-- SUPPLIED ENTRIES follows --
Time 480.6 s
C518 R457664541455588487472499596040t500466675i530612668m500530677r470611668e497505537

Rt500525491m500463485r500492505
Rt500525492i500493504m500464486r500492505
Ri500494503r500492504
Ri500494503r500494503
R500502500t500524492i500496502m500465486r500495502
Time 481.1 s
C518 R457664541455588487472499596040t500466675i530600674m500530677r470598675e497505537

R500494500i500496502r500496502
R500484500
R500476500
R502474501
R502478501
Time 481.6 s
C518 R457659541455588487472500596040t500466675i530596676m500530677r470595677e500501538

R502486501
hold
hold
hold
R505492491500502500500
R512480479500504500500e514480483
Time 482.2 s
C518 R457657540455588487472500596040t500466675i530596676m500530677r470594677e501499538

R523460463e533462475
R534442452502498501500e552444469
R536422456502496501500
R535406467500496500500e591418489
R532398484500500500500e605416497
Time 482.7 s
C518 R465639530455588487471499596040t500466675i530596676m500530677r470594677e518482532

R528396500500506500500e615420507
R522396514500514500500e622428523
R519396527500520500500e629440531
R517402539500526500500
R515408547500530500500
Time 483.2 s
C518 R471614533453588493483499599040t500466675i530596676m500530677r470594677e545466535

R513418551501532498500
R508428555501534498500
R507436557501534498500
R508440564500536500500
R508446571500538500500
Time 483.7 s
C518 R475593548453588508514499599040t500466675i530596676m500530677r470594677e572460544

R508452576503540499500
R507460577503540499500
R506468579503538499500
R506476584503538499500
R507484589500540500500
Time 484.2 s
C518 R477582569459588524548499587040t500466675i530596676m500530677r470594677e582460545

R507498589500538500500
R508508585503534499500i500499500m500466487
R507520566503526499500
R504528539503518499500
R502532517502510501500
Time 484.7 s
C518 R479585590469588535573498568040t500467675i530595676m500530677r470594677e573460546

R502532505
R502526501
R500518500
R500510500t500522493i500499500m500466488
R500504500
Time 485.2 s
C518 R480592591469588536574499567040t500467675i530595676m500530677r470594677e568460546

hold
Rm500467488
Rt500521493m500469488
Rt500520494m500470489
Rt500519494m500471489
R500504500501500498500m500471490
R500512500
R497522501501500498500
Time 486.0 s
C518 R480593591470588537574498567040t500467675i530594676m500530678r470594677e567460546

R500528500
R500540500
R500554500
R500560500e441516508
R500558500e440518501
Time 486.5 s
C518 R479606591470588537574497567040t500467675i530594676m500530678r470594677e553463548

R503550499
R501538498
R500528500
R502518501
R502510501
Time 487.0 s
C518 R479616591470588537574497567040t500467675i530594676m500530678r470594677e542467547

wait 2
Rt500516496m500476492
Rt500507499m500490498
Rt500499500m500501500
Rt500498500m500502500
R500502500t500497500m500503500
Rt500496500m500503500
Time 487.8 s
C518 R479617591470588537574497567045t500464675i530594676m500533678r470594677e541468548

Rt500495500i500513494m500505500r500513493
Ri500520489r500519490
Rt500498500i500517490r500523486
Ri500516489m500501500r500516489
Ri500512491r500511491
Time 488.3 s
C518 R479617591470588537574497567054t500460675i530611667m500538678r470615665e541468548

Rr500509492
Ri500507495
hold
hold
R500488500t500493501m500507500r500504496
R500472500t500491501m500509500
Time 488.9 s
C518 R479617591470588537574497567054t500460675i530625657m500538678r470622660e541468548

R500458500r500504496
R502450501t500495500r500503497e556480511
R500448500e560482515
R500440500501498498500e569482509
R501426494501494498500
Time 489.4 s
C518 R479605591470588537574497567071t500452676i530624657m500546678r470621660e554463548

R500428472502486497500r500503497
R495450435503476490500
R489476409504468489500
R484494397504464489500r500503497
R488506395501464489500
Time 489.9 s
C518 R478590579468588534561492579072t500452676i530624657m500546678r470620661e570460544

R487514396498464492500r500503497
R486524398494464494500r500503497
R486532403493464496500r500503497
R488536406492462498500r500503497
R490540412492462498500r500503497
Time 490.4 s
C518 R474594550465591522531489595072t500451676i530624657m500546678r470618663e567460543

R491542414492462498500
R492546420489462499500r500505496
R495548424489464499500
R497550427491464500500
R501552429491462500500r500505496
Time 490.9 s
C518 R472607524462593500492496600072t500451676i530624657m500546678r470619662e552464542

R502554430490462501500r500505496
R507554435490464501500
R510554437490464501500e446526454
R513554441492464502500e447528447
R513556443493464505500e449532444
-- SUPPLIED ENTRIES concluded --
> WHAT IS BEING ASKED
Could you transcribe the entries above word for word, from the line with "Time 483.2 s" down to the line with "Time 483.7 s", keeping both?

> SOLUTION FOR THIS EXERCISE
Time 483.2 s
C518 R471614533453588493483499599040t500466675i530596676m500530677r470594677e545466535

R513418551501532498500
R508428555501534498500
R507436557501534498500
R508440564500536500500
R508446571500538500500
Time 483.7 s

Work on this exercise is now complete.